In this retrospective multicenter study (15 centers from two European countries), mCRPC patients who received cabazitaxel were included if their DNA damage repair profile from tissue was available. Gene panels included at least BRCA1/2, ATM, CDK12 CHEK1/2, FANCA/FANCL, PALB2, RAD51. DNA damage repair positive patients could have had any deleterious germline or somatic DNA damage repair. For each DNA damage repair positive patient, DNA damage repair negative patients were randomly selected after matching for the same molecular test and institution, in a 1:1 ratio. PSA decline, radiological progression-free survival (rPFS) and overall survival were assessed.

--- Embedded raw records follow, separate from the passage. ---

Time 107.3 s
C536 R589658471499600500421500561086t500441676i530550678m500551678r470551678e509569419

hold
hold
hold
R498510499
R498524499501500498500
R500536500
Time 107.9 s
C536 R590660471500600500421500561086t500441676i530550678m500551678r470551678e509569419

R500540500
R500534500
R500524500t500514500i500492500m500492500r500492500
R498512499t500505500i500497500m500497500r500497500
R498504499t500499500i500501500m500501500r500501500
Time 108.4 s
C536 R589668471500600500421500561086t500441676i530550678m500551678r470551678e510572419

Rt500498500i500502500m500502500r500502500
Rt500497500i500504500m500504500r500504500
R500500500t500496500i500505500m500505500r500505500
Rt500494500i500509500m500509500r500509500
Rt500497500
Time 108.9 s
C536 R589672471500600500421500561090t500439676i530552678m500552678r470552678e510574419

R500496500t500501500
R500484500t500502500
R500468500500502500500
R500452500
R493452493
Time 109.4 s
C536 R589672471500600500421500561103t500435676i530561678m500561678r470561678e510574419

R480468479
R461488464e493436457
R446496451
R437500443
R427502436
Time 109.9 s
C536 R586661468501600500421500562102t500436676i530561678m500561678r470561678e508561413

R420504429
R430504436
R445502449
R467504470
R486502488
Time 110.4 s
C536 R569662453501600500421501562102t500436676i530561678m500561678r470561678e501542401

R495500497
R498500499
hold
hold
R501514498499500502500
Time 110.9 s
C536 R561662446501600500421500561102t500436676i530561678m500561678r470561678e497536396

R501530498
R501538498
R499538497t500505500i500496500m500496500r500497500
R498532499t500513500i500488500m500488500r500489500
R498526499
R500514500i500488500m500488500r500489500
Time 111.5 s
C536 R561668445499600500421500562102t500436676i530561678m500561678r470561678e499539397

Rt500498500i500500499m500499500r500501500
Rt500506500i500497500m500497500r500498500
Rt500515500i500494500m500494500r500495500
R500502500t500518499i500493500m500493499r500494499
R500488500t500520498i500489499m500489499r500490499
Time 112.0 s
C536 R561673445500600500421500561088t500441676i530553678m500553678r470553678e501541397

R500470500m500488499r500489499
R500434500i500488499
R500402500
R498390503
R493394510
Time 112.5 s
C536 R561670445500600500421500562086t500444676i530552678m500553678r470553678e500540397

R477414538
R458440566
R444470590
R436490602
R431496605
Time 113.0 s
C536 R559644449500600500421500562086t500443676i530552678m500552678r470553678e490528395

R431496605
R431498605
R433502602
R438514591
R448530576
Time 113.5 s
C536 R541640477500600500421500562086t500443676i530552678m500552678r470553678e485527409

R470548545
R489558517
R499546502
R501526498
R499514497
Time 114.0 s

There was a total of 190 patients included, 95 DNA damage repair positive and 95 DNA damage repair negative. DNA damage repair positive patients were younger than DNA damage repair negative (66 vs 69 years, p=0.026). The Gleason score was ≥8 in 66% and 55%, metastases were found at diagnosis in 51% and 41%, respectively. The molecular profile for DNA damage repair positive patients was as follows:
At cabazitaxel start, patients had received a median of two prior life-prolonging agents, visceral metastasis in 24% and 26%, ECOG ≤1 in 78% and 80%, and a median PSA of 91 and 77 ng/ml, respectively. Among DNA damage repair positive patients, 40 (42%) had BRCA defects and 43 (45%) received a PARP inhibitor. A 50% PSA decline was achieved with cabazitaxel in 29 (32%) and 33 (36%) in DNA damage repair positive and DNA damage repair negative patients (p=0.64). Further analyses are as follows:
Median rPFS was 5.33 months (95% CI 4.34-7.04) for DNA damage repair positive patients and 5.75 months (95% CI 4.67-7.27) (p=0.55) for DNA damage repair negative patients, Median overall survival (OS) was 15.4 months (95% CI 12.16-26.6) for DNA damage repair positive patients and 11.5 months (95% CI 9.76-14.4) (p=0.036) for DNA damage repair negative patients. An ECOG≥2 and visceral metastases were independently associated with shorter overall survival. The analysis of cabazitaxel outcomes according to previous or subsequent use of PARP inhibitors is as follows:
Dr. Aldea concluded with the following take home messages:
- Cabazitaxel is active in mCRPC patients, regardless of the DNA damage repair status (PFS response, rPFS)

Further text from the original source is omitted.